Alors d’emblée, dissipons tout malentendu quant au titre de ce festival qui pourrait paraître peu adapté aux tendances actuelles qu’il entend promouvoir, pour ne pas dire même totalement ringard si on le réfère au roman de John Steinbeck ; il n’en est évidemment rien, ses sources se trouvant dans les premiers festivals dédiés au rapport entre les nouvelles technologies (d’où « les souris » des claviers) et l’humain. Si ce titre manque sa cible en créant un halo d’illisibilité, il crée une césure avec son contenu, générant ainsi l’effet de surprise qui ne manquera pas d’être amplifié de manière exponentielle par la nature même des spectacles convoquant tour à tour les univers de la performance, de la création multimédia, des installations plastiques, du spectacle « immersif » où les frontières entre public et acteurs deviennent caduques, ou encore des dispositifs scéniques rompant avec les antiennes du théâtre.

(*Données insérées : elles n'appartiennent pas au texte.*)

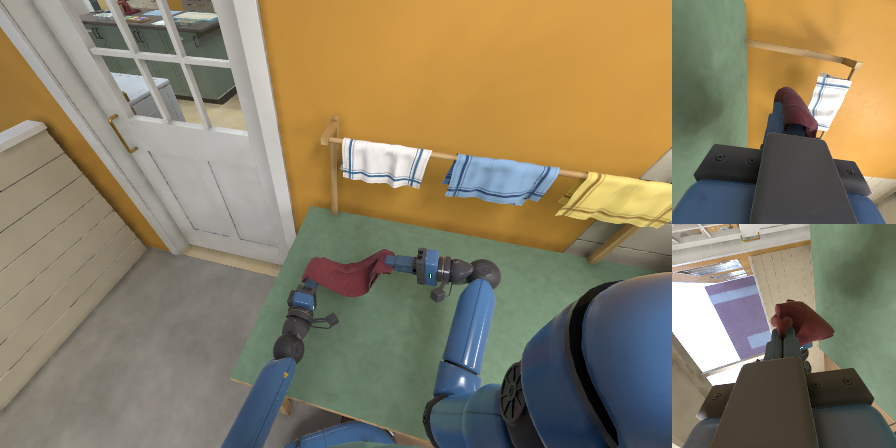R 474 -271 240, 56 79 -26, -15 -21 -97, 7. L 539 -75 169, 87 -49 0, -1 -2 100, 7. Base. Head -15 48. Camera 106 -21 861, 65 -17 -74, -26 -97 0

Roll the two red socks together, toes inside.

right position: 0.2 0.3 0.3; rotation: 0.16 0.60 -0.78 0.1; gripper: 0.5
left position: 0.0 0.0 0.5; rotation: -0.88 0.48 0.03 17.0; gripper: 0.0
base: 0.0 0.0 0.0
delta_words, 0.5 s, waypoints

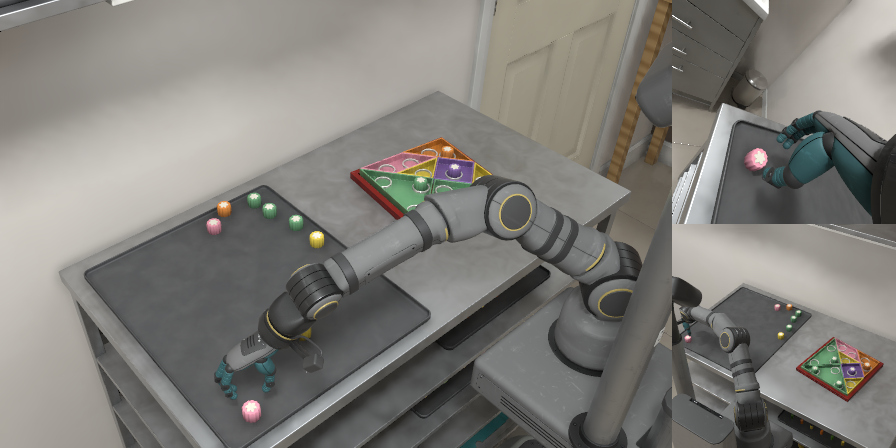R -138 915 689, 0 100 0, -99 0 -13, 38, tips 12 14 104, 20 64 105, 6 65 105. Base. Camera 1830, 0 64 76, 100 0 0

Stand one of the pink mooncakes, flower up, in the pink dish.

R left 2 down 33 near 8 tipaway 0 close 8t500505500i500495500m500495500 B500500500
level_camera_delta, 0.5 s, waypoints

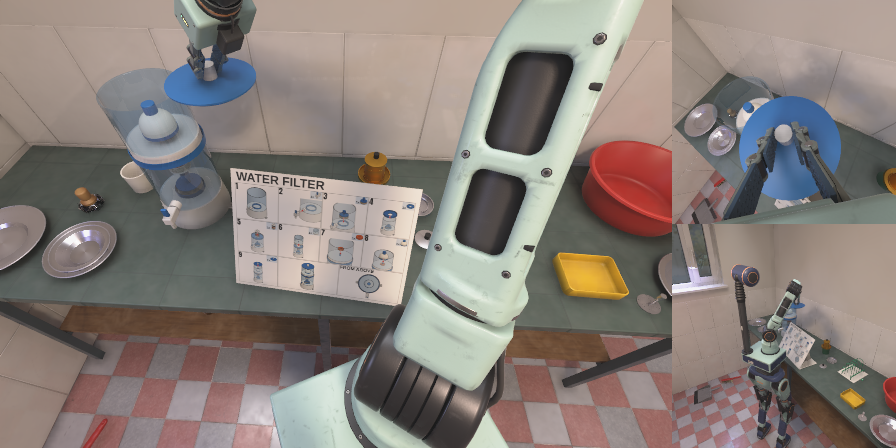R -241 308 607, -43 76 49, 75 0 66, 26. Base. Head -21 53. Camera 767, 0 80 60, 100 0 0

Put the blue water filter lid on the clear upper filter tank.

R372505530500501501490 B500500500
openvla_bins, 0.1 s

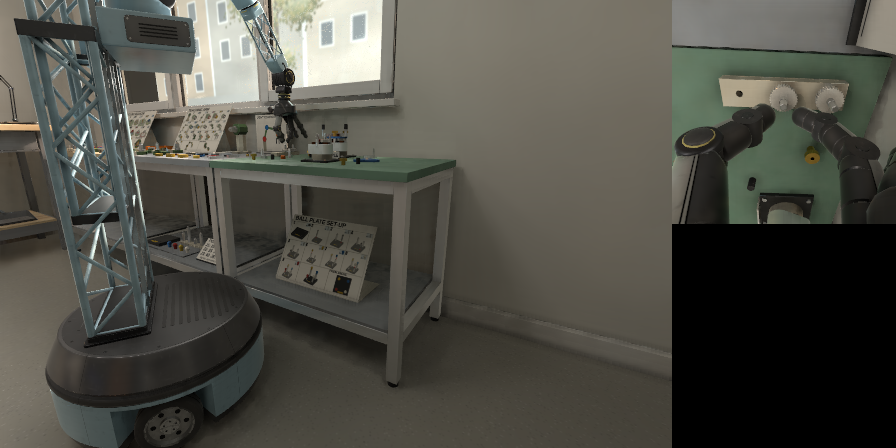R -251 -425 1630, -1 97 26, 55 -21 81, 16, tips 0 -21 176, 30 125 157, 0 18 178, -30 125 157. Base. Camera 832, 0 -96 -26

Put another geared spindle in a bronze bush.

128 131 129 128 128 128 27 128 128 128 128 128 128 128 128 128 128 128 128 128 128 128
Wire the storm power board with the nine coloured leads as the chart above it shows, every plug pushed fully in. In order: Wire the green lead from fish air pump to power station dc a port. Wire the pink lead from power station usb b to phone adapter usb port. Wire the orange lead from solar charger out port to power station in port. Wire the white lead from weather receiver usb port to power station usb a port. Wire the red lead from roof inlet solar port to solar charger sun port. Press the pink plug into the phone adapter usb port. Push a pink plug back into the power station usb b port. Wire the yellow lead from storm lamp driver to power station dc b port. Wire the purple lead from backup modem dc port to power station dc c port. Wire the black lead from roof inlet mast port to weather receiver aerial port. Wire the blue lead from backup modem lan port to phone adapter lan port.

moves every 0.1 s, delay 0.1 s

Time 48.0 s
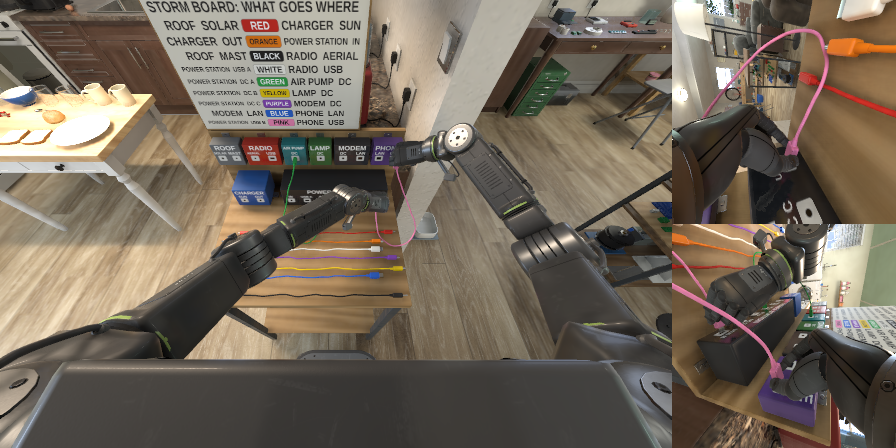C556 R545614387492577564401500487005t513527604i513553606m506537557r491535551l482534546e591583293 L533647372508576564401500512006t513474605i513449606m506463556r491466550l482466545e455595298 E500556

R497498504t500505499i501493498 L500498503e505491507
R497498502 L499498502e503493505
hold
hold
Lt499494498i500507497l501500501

Quelques-unes des oeuvres présentées …
El pasado es un animal grotesco de Mariano Pensotti : créée en 2010 au Teatro Sarmiento de Buenos Aires, la scénographie imaginée pour cette production donne le vertige, celui procuré par le mouvement du carrousel (partagé en quadrants accueillant chacun l’une des différentes pièces d’un immeuble) qui n’arrête pas de tourner devant nos yeux. Si on y ajoute le tourbillon incessant de mots qui jaillit sur ce plateau mû par un mouvement circulaire propre à signifier que nos vies sont prises dans une compulsion de répétitions dont on ne peut s’extraire (où est le début et la fin d’un cercle ? … tous ses points étant équidistants d’un centre, noyau dur, perdu dans les profondeurs de nos origines), on comprend que notre imaginaire soit mis en mouvement pour ne pas dire en totale ébullition.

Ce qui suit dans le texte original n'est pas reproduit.